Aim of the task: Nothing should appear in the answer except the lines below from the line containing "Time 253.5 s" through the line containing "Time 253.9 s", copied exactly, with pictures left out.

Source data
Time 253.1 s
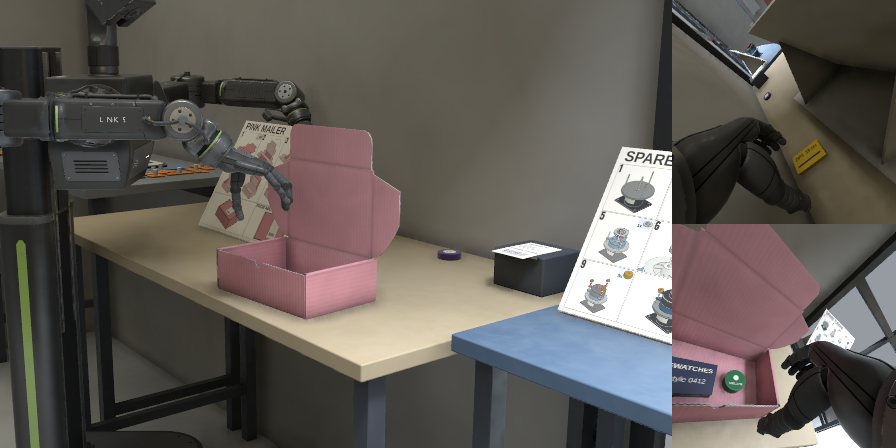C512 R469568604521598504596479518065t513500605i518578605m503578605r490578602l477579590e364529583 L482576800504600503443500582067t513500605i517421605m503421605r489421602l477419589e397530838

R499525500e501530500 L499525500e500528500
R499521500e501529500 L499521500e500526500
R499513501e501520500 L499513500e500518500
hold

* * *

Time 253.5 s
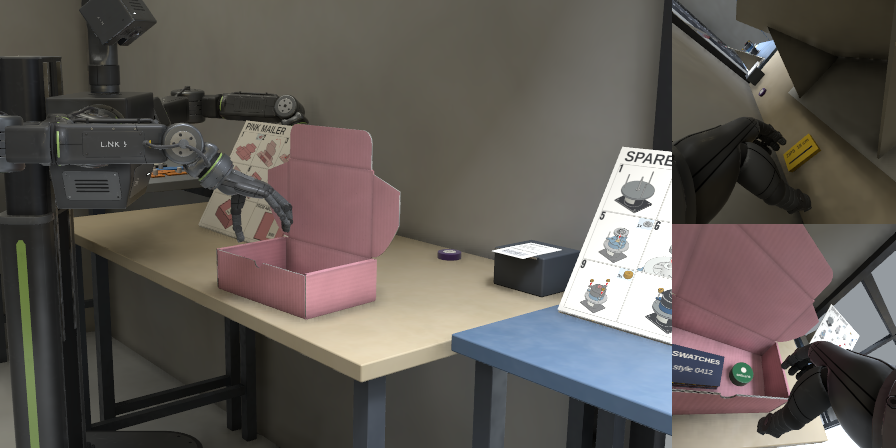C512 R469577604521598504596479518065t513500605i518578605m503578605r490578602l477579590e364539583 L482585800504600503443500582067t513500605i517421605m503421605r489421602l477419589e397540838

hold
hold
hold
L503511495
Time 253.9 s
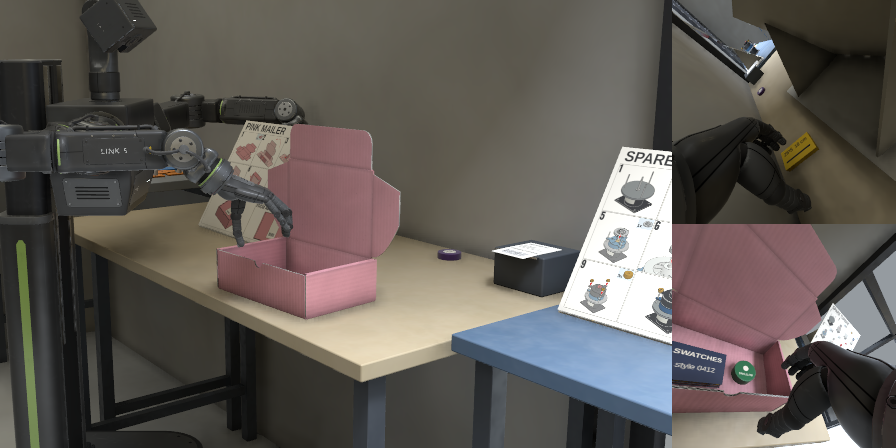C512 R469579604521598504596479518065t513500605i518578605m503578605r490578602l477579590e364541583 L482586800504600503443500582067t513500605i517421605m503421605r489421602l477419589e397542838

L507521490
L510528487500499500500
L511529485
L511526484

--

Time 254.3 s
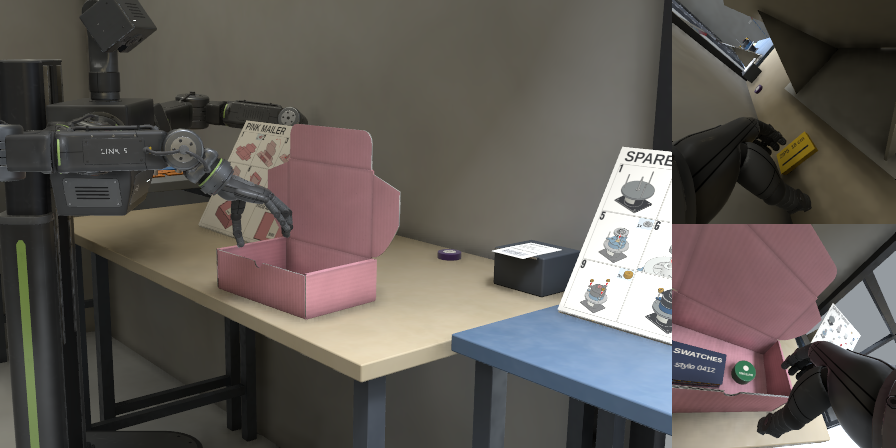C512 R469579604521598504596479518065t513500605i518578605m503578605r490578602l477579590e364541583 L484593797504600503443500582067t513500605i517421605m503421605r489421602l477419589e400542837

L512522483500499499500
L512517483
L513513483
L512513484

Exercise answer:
Time 253.5 s
C512 R469577604521598504596479518065t513500605i518578605m503578605r490578602l477579590e364539583 L482585800504600503443500582067t513500605i517421605m503421605r489421602l477419589e397540838

hold
hold
hold
L503511495
Time 253.9 s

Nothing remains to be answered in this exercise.